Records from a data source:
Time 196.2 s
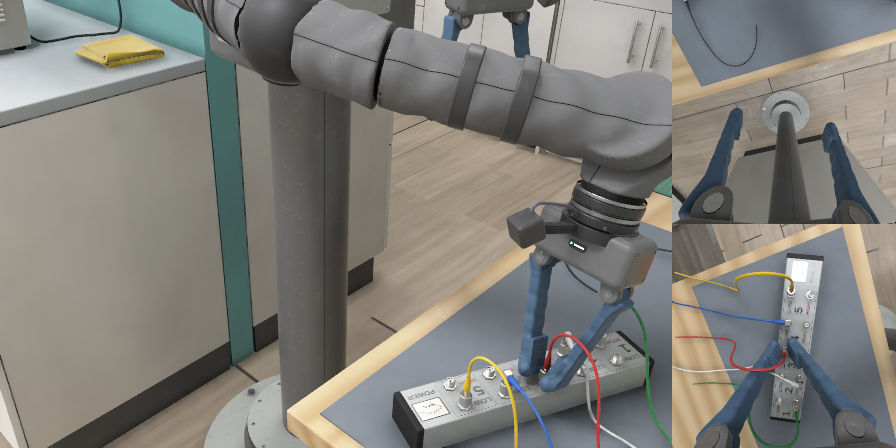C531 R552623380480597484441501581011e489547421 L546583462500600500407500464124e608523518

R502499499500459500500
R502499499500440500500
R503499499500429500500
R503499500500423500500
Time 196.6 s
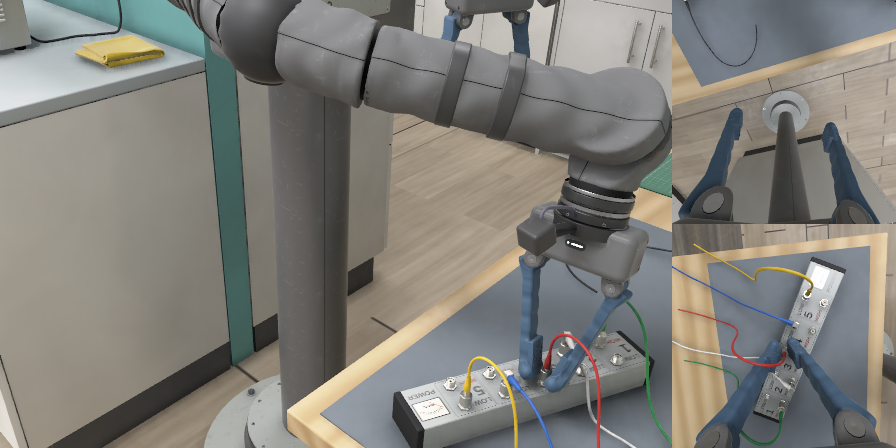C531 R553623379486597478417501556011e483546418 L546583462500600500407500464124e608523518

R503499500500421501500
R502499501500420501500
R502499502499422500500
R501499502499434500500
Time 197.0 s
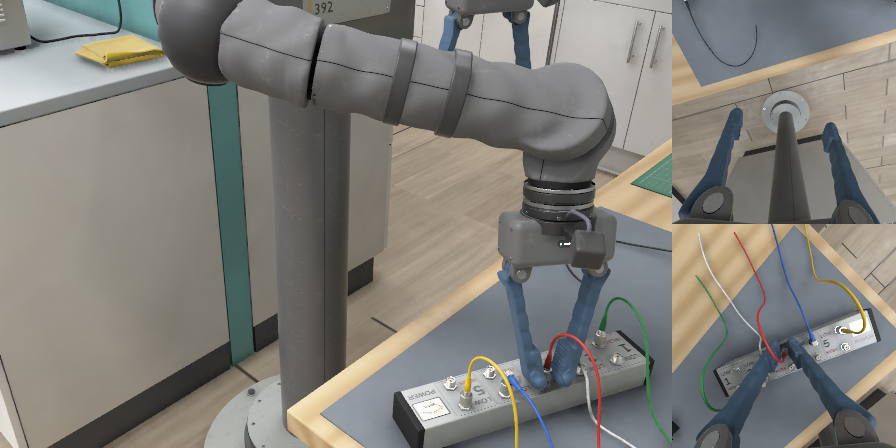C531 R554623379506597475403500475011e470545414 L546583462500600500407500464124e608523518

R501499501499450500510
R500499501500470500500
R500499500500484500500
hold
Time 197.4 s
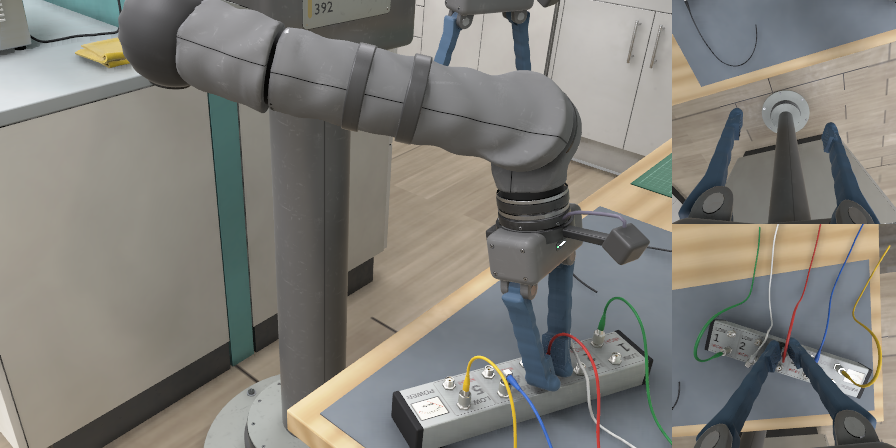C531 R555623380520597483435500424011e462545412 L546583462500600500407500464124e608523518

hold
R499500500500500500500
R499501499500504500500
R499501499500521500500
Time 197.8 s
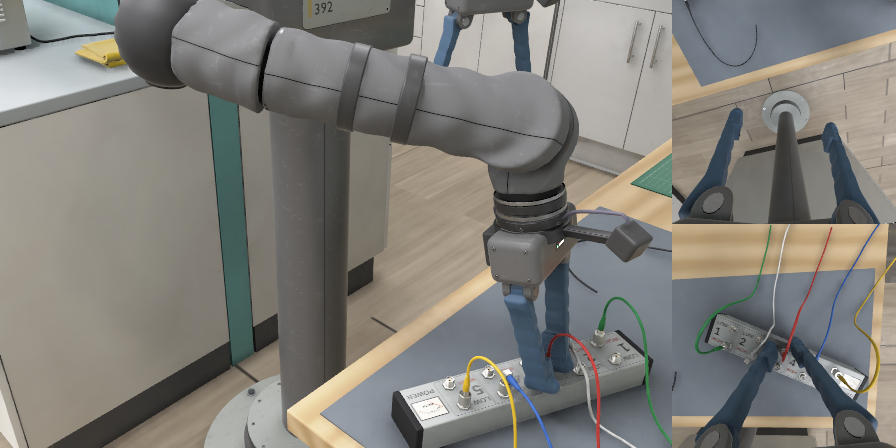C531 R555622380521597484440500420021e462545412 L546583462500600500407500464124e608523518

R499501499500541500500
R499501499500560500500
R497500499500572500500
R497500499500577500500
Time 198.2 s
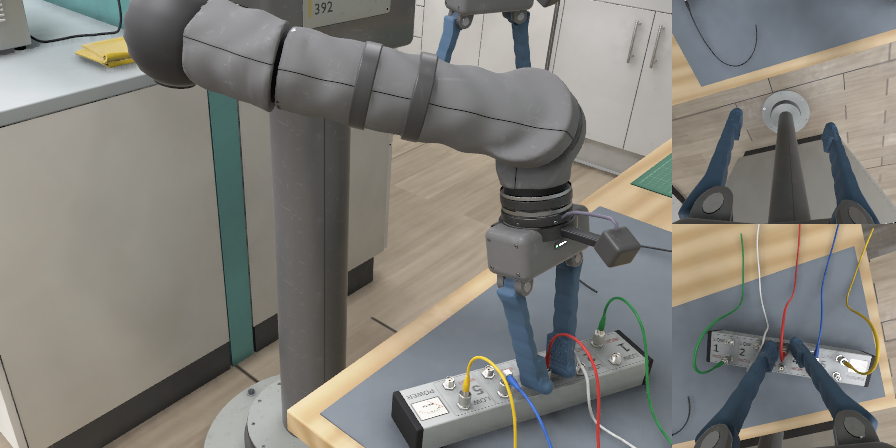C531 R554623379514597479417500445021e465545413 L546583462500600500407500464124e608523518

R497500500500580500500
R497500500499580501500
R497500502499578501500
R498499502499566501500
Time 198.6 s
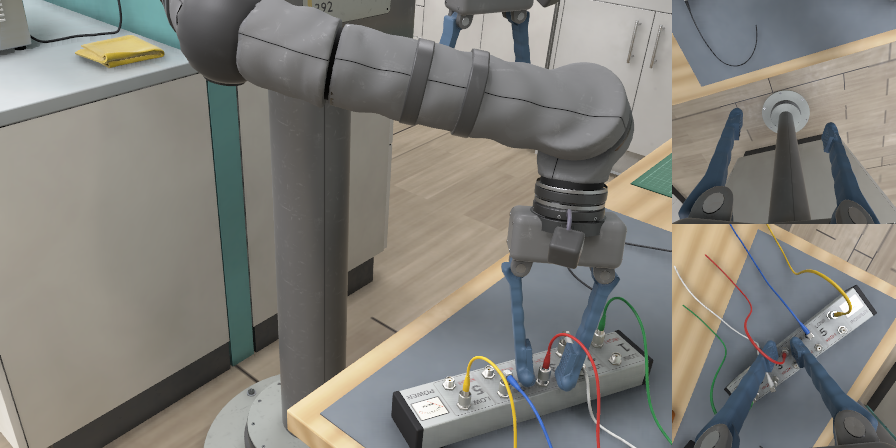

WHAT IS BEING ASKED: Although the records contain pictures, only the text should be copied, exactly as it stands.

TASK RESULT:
Time 196.2 s
C531 R552623380480597484441501581011e489547421 L546583462500600500407500464124e608523518

R502499499500459500500
R502499499500440500500
R503499499500429500500
R503499500500423500500
Time 196.6 s
C531 R553623379486597478417501556011e483546418 L546583462500600500407500464124e608523518

R503499500500421501500
R502499501500420501500
R502499502499422500500
R501499502499434500500
Time 197.0 s
C531 R554623379506597475403500475011e470545414 L546583462500600500407500464124e608523518

R501499501499450500510
R500499501500470500500
R500499500500484500500
hold
Time 197.4 s
C531 R555623380520597483435500424011e462545412 L546583462500600500407500464124e608523518

hold
R499500500500500500500
R499501499500504500500
R499501499500521500500
Time 197.8 s
C531 R555622380521597484440500420021e462545412 L546583462500600500407500464124e608523518

R499501499500541500500
R499501499500560500500
R497500499500572500500
R497500499500577500500
Time 198.2 s
C531 R554623379514597479417500445021e465545413 L546583462500600500407500464124e608523518

R497500500500580500500
R497500500499580501500
R497500502499578501500
R498499502499566501500
Time 198.6 s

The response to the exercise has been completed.